Normalized Avatar Synthesis Using StyleGAN and Perceptual Refinement

We introduce a highly robust GAN-based framework for digitizing a normalized 3D avatar of a person from a single unconstrained photo. While the input image can be of a smiling person or taken in extreme lighting conditions, our method can reliably produce a high-quality textured model of a person's face in neutral expression and skin textures under diffuse lighting condition. Cutting-edge 3D face reconstruction methods use non-linear morphable face models combined with GAN-based decoders to capture the likeness and details of a person but fail to produce neutral head models with unshaded albedo textures which is critical for creating relightable and animation-friendly avatars for integration in virtual environments. The key challenges for existing methods to work is the lack of training and ground truth data containing normalized 3D faces. We propose a two-stage approach to address this problem. First, we adopt a highly robust normalized 3D face generator by embedding a non-linear morphable face model into a StyleGAN2 network. This allows us to generate detailed but normalized facial assets. This inference is then followed by a perceptual refinement step that uses the generated assets as regularization to cope with the limited available training samples of normalized faces. We further introduce a Normalized Face Dataset, which consists of a combination photogrammetry scans, carefully selected photographs, and generated fake people with neutral expressions in diffuse lighting conditions. While our prepared dataset contains two orders of magnitude less subjects than cutting edge GAN-based 3D facial reconstruction methods, we show that it is possible to produce high-quality normalized face models for very challenging unconstrained input images, and demonstrate superior performance to the current state-of-the-art.

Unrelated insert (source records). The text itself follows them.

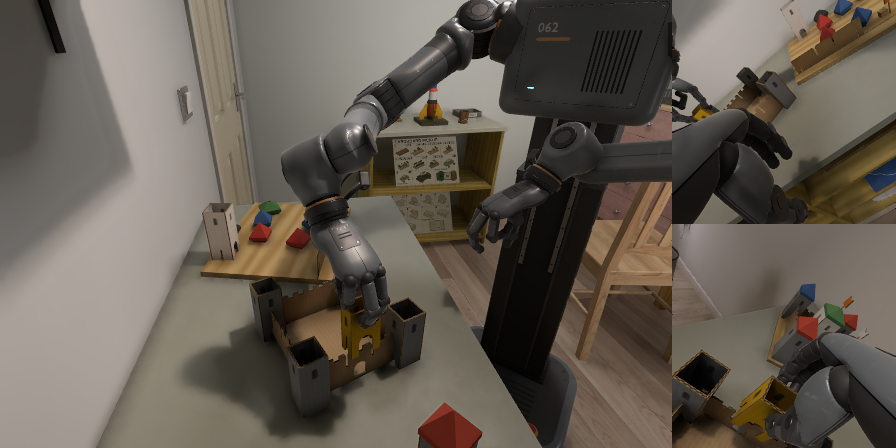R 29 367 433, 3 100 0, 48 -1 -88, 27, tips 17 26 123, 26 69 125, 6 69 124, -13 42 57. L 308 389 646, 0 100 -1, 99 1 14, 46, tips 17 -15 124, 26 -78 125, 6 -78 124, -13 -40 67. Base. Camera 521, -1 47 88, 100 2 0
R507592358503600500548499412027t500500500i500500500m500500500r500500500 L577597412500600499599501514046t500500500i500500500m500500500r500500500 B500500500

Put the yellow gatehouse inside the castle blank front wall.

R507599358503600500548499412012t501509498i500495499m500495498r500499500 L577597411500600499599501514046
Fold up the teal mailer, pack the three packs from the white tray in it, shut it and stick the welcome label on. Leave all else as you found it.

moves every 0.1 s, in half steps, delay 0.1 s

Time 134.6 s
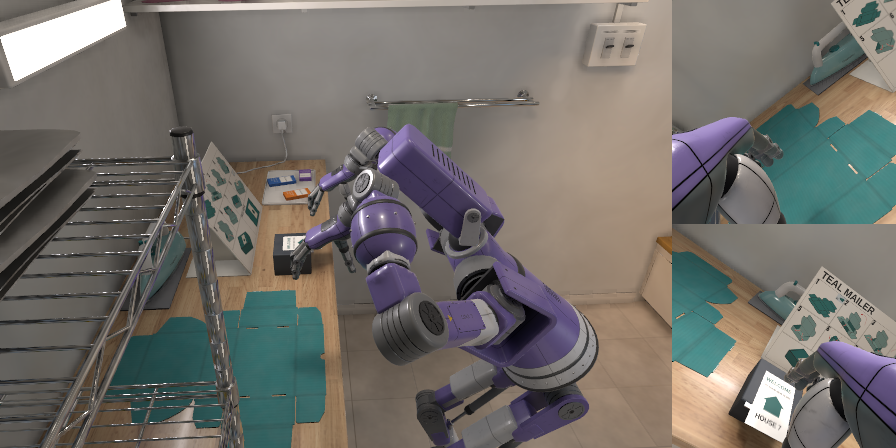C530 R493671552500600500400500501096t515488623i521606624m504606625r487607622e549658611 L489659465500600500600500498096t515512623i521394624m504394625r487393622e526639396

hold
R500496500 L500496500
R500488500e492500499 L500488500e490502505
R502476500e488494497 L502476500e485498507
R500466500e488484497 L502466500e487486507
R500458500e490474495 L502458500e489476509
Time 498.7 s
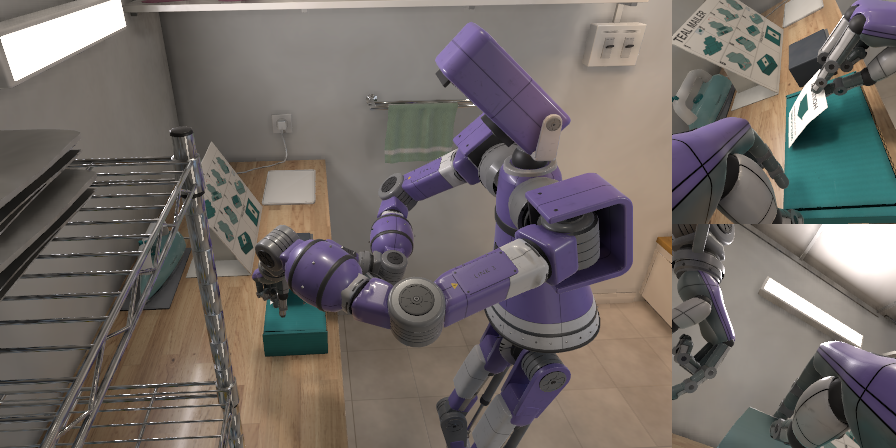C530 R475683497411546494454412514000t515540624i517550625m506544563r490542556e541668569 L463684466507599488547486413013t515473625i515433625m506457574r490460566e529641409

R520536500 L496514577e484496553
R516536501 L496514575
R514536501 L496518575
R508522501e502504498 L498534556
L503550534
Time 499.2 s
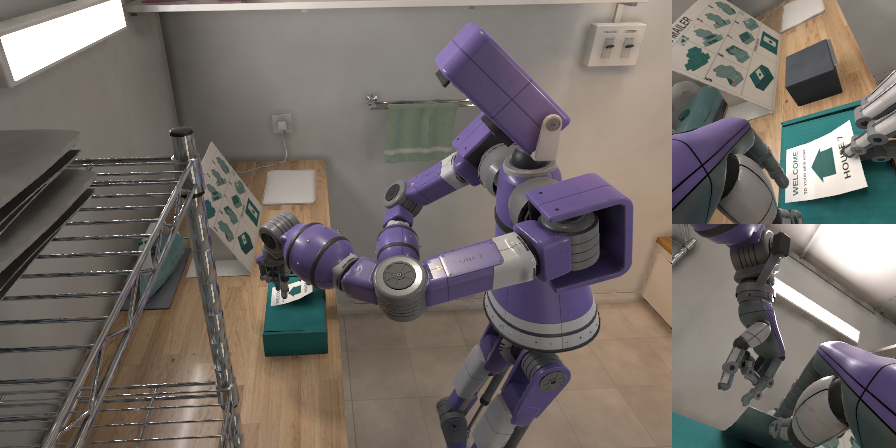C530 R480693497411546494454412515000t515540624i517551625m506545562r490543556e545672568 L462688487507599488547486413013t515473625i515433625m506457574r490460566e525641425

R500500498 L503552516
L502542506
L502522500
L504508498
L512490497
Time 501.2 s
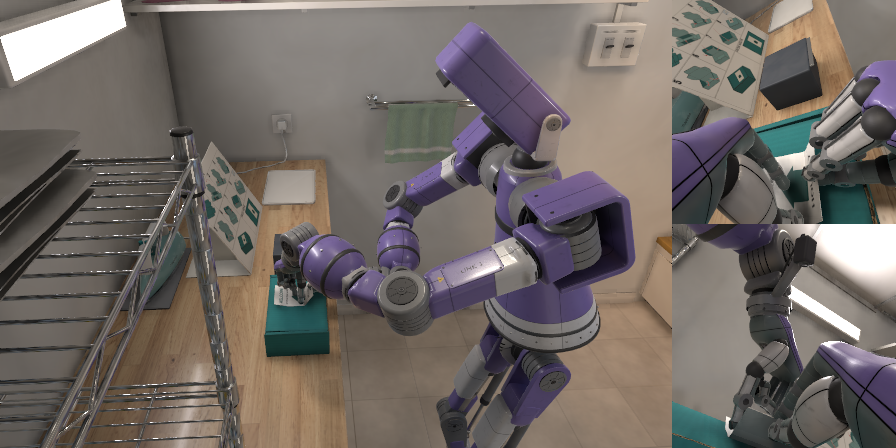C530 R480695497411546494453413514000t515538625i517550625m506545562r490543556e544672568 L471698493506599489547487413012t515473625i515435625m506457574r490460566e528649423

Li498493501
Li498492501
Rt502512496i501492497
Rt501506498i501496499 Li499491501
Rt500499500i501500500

Photorealistic Facial Texture Inference Using Deep Neural Networks

We present a data-driven inference method that can synthesize a photorealistic texture map of a complete 3D face model given a partial 2D view of a person in the wild. After an initial estimation of shape and low-frequency albedo, we compute a high-frequency partial texture map, without the shading component, of the visible face area. To extract the fine appearance details from this incomplete input, we introduce a multi-scale detail analysis technique based on mid-layer feature correlations extracted from a deep convolutional neural network. We demonstrate that fitting a convex combination of feature correlations from a high-resolution face database can yield a semantically plausible facial detail description of the entire face. A complete and photorealistic texture map can then be synthesized by iteratively optimizing for the reconstructed feature correlations. Using these high-resolution textures and a commercial rendering framework, we can produce high-fidelity 3D renderings that are visually comparable to those obtained with state-of-the-art multi-view face capture systems. We demonstrate successful face reconstructions from a wide range of low resolution input images, including those of historical figures. In addition to extensive evaluations, we validate the realism of our results using a crowdsourced user study.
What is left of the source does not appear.